Unter professionellen Tradern findet der U.S. Dollar Index hohe Beachtung. Dieser einzigartige Index zeigt nicht, wie sonst im Devisenhandel üblich, die reine Entwicklung einer Währung, im relativen Vergleich zu einer anderen, sondern stellt die Veränderung des Dollar gegenüber einer Vielzahl anderer Devisen dar. Durch diesen Vergleich mit sechs anderen Landeswährungen soll der „echte“ Wert des US-Dollars aussagekräftig abgebildet werden.

Der U.S. Dollar Index

Nach dem Zusammenbruch des Bretton-Woods-Systems wurde im März 1973 der geometrisch gewichtete U.S. Dollar Index (USDX) eingeführt und auf einen Wert von 100 gesetzt.
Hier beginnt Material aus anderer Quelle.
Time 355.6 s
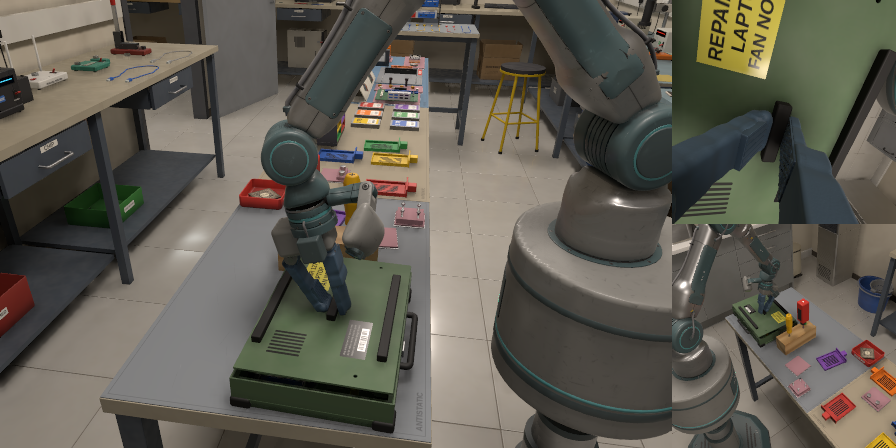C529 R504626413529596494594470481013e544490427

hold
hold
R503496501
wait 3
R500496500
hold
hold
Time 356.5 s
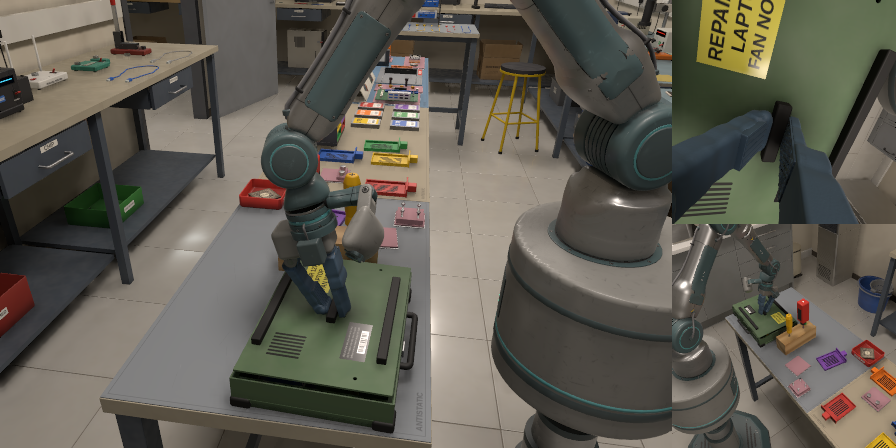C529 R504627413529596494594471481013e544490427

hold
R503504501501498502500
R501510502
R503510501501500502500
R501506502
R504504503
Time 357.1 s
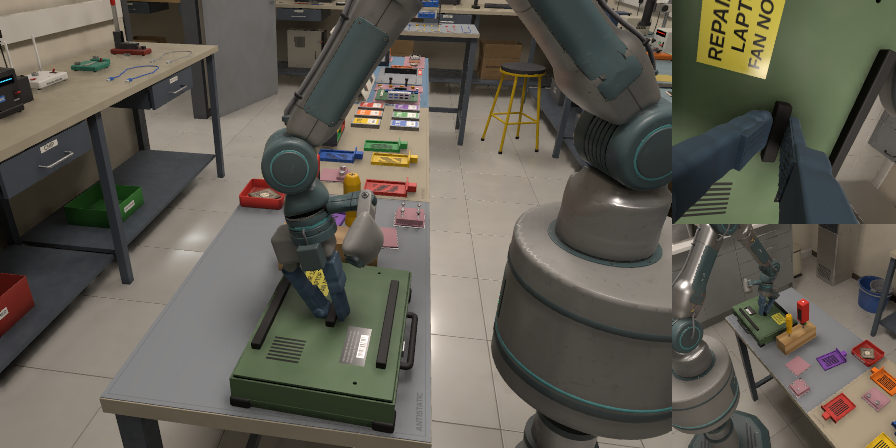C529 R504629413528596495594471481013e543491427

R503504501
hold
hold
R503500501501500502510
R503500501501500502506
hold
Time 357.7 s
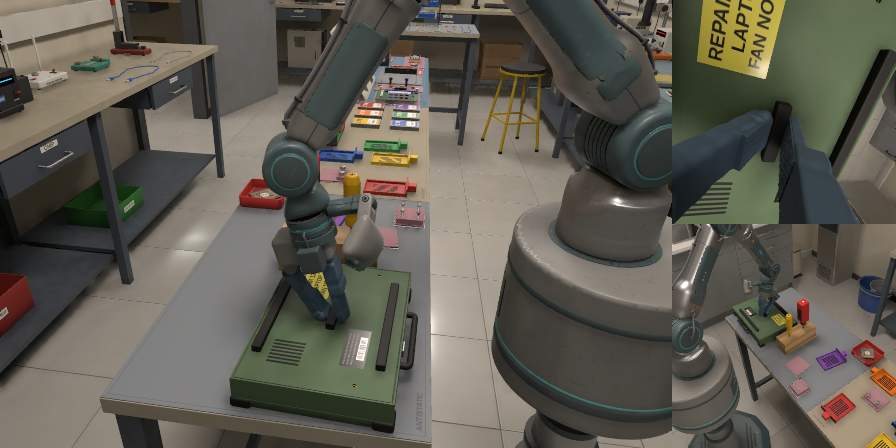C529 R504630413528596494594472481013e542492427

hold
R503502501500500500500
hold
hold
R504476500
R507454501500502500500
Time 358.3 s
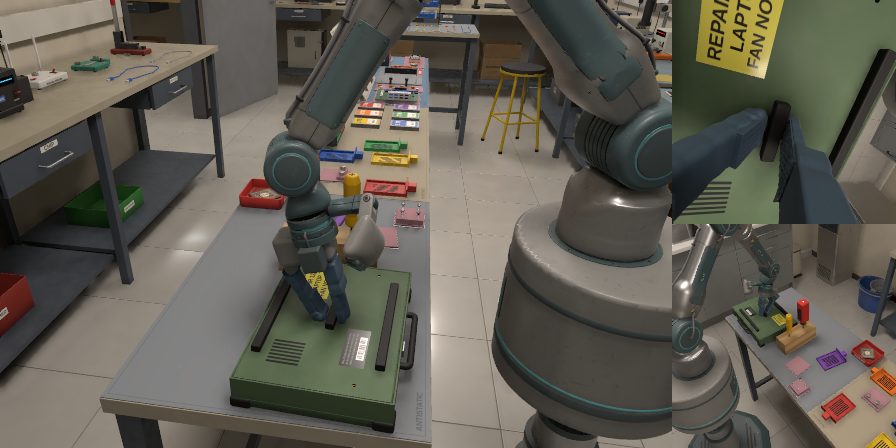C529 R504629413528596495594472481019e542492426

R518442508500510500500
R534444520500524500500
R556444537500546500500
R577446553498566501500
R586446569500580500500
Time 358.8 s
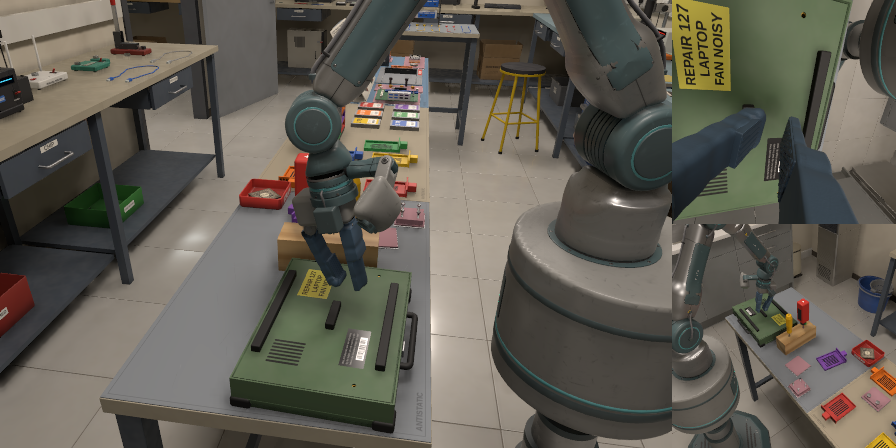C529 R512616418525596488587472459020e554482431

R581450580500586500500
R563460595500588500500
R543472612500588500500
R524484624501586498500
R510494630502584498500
Der Index stellt einen vergleichenden Korb mit den folgenden Währungen dar: Euro (57,6 Prozent), japanischer Yen (13,6 Prozent), das britische Pfund (11,9 Prozent), der kanadische Dollar (9,1 Prozent), die schwedische Krone (4,2 Prozent) sowie der Schweizer Franken (3,6 Prozent). Ein US-Dollar-Index von 102 bedeutet, dass der US-Dollar zwei Prozent mehr Wert ist als der gleiche Währungskorb im Jahr 1973 (Bezugswert). Der USDX ist seit 1985 an der ICE Futures U.S., früher „New York Board of Trade“ (NYBOT), gelistet. Als nachteilig für die Aussagekraft des U.S. Dollar Index gilt jedoch die veraltete Zusammensetzung der Währungspaare.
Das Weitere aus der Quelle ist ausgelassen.